Venneti Naresh M, Ramakrishna Boddu S, Harris Zoee K, Kasmer Sydney C, Anderson Dennis P, Peraino Nicholas J, Westrick Judy A, Stockdill Jennifer L
Department of Chemistry, Wayne State University, Detroit, Michigan, USA.
Synthetic Molecule Design and Development, Eli Lilly and Company, Indianapolis, Indiana, USA.
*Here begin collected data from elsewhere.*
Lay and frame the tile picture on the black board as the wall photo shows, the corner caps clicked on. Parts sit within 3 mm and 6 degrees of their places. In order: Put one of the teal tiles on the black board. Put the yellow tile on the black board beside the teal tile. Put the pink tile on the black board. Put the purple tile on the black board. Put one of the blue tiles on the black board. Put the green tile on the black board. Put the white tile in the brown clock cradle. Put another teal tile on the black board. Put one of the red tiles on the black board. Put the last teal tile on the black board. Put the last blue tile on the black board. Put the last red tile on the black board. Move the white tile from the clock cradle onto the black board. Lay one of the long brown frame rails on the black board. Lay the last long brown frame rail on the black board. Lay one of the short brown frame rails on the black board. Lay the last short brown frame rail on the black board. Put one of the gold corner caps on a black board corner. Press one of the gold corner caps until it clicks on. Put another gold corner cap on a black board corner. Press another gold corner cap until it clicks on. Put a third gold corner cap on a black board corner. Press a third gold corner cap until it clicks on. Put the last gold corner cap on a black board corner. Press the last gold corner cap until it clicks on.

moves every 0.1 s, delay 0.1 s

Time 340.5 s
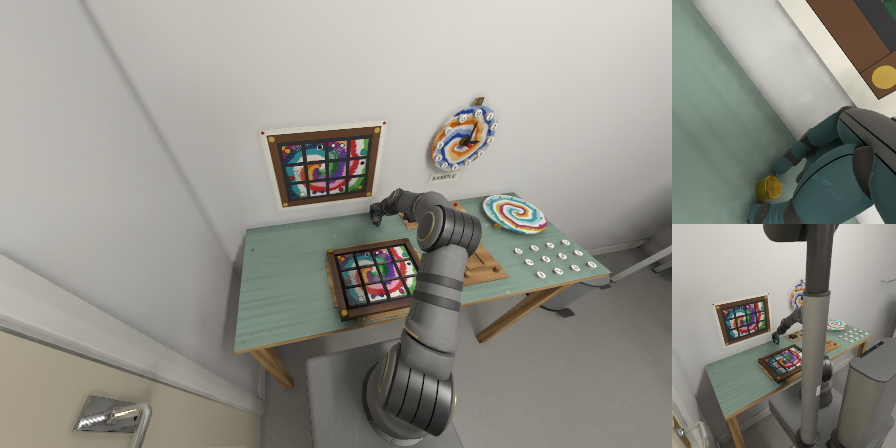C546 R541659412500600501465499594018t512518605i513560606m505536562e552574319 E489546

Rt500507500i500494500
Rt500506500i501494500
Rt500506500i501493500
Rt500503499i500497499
J Pept Sci. 2025 Mar;31(3):e70003. doi: 10.1002/psc.70003.
A divergent synthesis strategy was developed for producing various anabaenopeptins (AP) for harmful algal bloom monitoring. The synthesis involved on-resin stepwise pentapeptide assembly on a MeDbz linker then N-α-ureido amino acid attachment and cyclization. To manage N-methylated amino acids, modified coupling conditions were employed. Lysine's ε-amino group reacted with the activated MeDbz linker in a self-cleaving head-to-side chain cyclization. Cyclization conditions were optimized by screening different pH levels to control lysine α-amine cyclization and prevent hydrolysis. Global cleavage and purification afforded the pure anabaenopeptins. This approach proved effective as a general platform for anabaenopeptin synthesis, allowing rapid access to anabaenopeptins A, B, F, and oscillamide Y.
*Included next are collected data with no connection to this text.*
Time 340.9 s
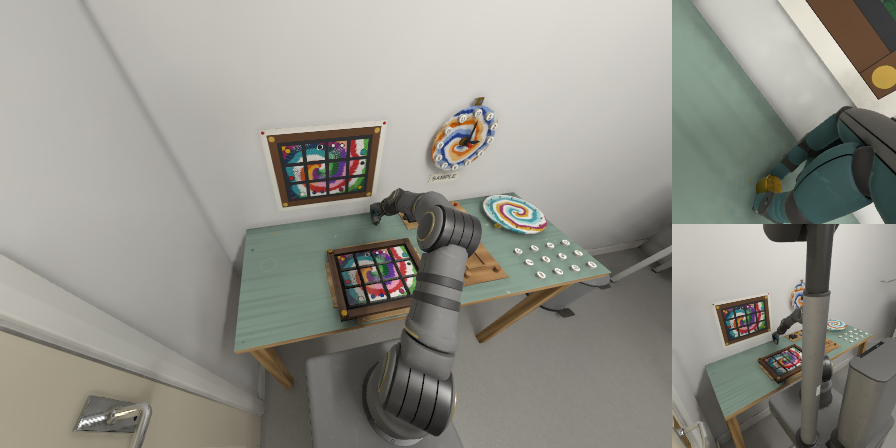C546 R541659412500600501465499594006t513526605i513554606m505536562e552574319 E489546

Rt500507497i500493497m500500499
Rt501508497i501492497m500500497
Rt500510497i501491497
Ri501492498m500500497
开发了一种发散合成策略,用于生产各种鱼腥藻毒素(AP)以监测有害藻华。该合成过程包括在MeDbz连接体上进行树脂上的逐步五肽组装,然后连接N-α-脲基氨基酸并环化。为了处理N-甲基化氨基酸,采用了改良的偶联条件。赖氨酸的ε-氨基在自切割的头对侧链环化反应中与活化的MeDbz连接体发生反应。通过筛选不同的pH水平来优化环化条件,以控制赖氨酸α-胺的环化并防止水解。整体切割和纯化得到了纯净的鱼腥藻毒素。该方法被证明是一种有效的鱼腥藻毒素合成通用平台,能够快速获得鱼腥藻毒素A、B、F和振荡酰胺Y。